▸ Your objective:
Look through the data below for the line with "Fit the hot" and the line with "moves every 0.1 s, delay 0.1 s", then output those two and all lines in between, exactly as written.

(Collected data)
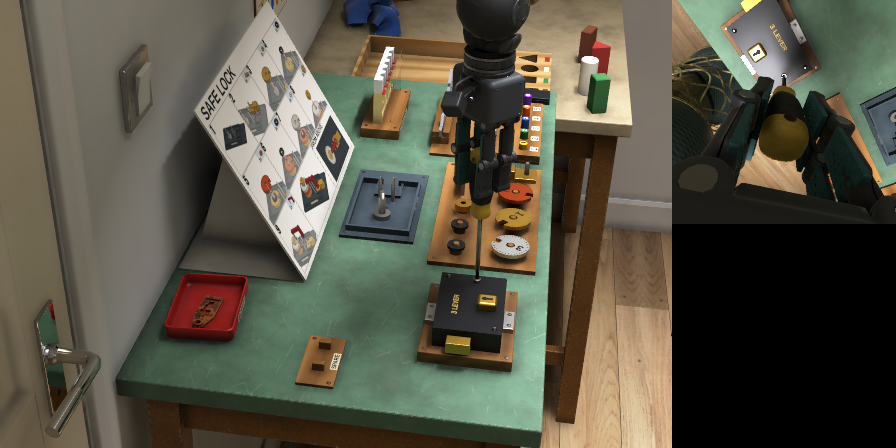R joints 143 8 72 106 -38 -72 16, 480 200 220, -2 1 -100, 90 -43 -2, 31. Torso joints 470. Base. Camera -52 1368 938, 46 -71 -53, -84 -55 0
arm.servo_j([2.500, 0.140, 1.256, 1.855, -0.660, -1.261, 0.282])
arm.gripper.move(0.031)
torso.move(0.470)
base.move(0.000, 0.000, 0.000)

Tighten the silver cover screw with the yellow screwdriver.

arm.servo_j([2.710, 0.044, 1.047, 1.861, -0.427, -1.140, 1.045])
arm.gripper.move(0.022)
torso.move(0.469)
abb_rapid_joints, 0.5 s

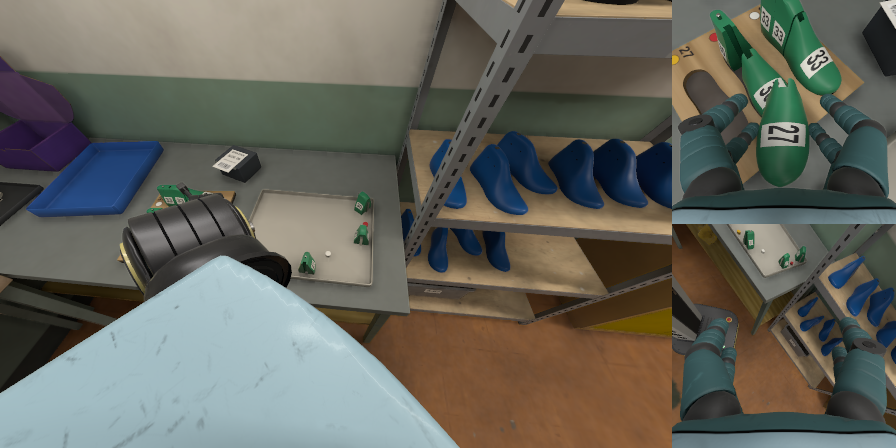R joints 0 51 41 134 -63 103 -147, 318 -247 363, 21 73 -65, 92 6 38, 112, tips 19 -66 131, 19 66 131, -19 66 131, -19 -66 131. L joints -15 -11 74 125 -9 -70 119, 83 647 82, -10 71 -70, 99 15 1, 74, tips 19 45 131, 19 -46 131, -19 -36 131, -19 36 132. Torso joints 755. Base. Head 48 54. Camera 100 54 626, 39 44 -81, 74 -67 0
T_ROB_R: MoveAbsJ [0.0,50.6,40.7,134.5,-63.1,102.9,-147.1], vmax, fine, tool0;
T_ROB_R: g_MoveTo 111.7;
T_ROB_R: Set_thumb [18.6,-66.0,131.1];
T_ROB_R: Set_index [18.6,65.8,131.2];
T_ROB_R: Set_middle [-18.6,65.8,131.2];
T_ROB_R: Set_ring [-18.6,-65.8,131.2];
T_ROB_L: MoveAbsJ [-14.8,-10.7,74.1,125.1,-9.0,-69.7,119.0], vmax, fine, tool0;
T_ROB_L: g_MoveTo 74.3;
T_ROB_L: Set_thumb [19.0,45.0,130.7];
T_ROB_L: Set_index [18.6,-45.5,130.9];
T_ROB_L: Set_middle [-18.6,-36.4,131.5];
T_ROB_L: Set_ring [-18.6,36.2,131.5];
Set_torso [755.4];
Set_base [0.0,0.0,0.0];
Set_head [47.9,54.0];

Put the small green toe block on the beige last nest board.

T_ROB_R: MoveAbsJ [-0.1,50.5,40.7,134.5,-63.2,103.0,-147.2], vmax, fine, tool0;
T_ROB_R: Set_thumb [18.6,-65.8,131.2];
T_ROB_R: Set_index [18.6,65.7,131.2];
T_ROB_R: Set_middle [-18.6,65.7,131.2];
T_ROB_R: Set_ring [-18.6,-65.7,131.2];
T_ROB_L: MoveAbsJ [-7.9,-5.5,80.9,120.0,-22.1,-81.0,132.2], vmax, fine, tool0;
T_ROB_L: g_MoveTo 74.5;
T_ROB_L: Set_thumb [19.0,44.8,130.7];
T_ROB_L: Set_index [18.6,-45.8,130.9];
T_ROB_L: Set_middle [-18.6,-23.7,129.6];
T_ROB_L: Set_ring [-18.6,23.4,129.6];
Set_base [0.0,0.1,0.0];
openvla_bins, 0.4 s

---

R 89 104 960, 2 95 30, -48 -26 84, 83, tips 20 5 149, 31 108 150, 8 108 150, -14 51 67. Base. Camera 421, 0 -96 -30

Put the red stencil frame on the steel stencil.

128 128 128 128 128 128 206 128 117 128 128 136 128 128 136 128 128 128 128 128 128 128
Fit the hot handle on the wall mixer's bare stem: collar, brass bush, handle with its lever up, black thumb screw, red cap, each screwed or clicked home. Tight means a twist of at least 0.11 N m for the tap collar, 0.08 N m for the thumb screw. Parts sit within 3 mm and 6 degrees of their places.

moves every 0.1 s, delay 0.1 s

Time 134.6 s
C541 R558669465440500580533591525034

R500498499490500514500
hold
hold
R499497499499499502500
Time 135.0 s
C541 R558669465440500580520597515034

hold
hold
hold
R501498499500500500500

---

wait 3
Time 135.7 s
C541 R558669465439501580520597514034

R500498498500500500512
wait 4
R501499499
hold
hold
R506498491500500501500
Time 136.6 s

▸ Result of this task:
Fit the hot handle on the wall mixer's bare stem: collar, brass bush, handle with its lever up, black thumb screw, red cap, each screwed or clicked home. Tight means a twist of at least 0.11 N m for the tap collar, 0.08 N m for the thumb screw. Parts sit within 3 mm and 6 degrees of their places.

moves every 0.1 s, delay 0.1 s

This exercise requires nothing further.